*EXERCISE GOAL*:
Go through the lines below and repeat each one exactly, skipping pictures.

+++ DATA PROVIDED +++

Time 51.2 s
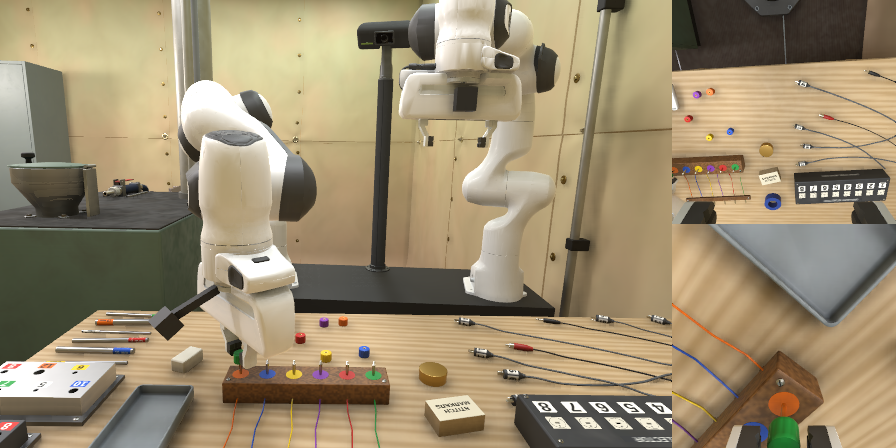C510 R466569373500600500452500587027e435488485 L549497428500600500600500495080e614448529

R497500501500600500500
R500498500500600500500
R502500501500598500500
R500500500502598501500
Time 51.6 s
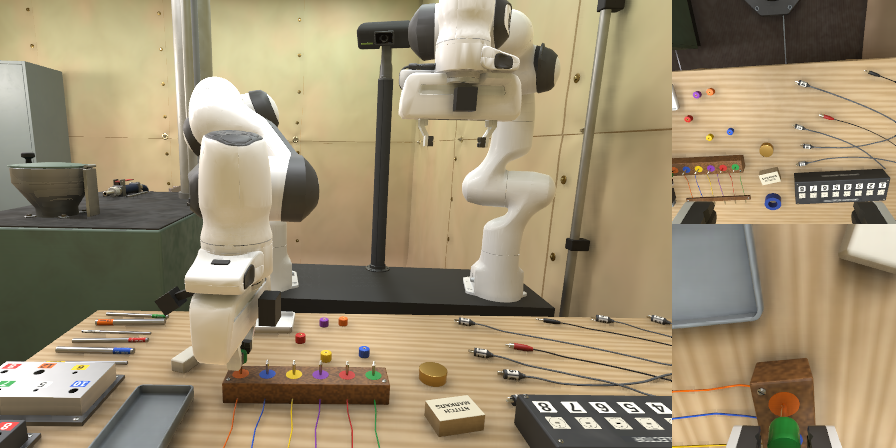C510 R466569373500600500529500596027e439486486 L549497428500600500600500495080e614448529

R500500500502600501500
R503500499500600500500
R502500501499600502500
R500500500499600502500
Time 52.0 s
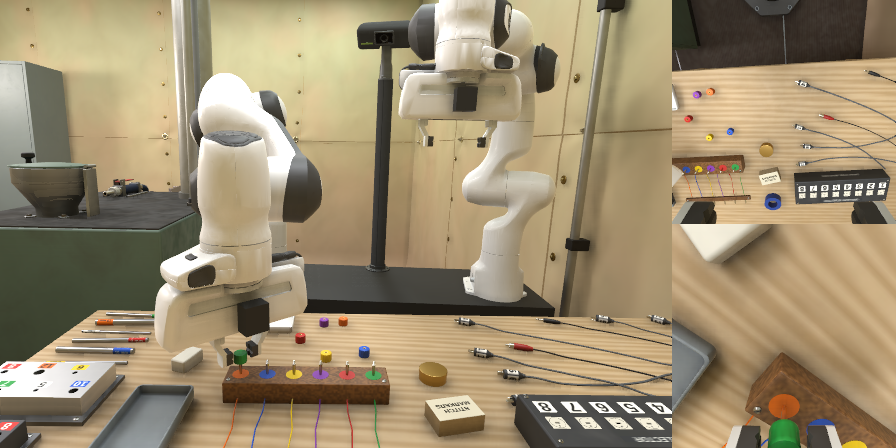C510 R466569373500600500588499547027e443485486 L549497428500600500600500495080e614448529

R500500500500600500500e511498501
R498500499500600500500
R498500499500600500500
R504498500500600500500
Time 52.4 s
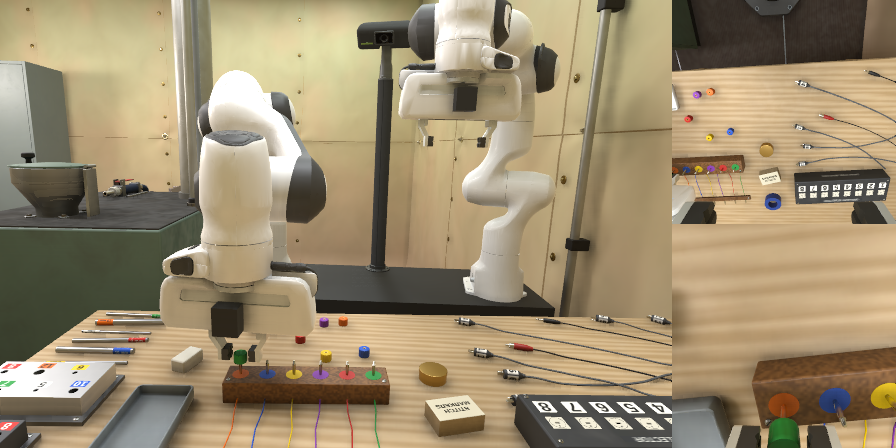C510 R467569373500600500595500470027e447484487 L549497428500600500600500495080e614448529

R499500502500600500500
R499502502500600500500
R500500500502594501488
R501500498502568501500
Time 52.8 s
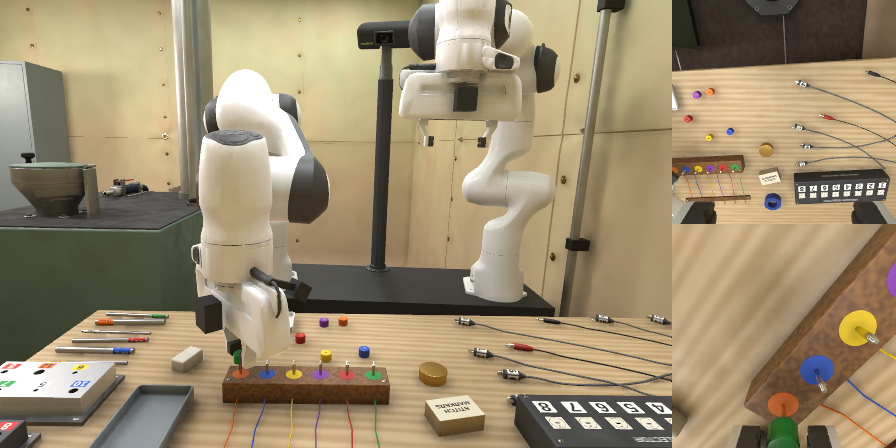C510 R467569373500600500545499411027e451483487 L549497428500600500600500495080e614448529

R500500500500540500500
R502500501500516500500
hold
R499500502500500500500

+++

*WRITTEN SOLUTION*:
Time 51.2 s
C510 R466569373500600500452500587027e435488485 L549497428500600500600500495080e614448529

R497500501500600500500
R500498500500600500500
R502500501500598500500
R500500500502598501500
Time 51.6 s
C510 R466569373500600500529500596027e439486486 L549497428500600500600500495080e614448529

R500500500502600501500
R503500499500600500500
R502500501499600502500
R500500500499600502500
Time 52.0 s
C510 R466569373500600500588499547027e443485486 L549497428500600500600500495080e614448529

R500500500500600500500e511498501
R498500499500600500500
R498500499500600500500
R504498500500600500500
Time 52.4 s
C510 R467569373500600500595500470027e447484487 L549497428500600500600500495080e614448529

R499500502500600500500
R499502502500600500500
R500500500502594501488
R501500498502568501500
Time 52.8 s
C510 R467569373500600500545499411027e451483487 L549497428500600500600500495080e614448529

R500500500500540500500
R502500501500516500500
hold
R499500502500500500500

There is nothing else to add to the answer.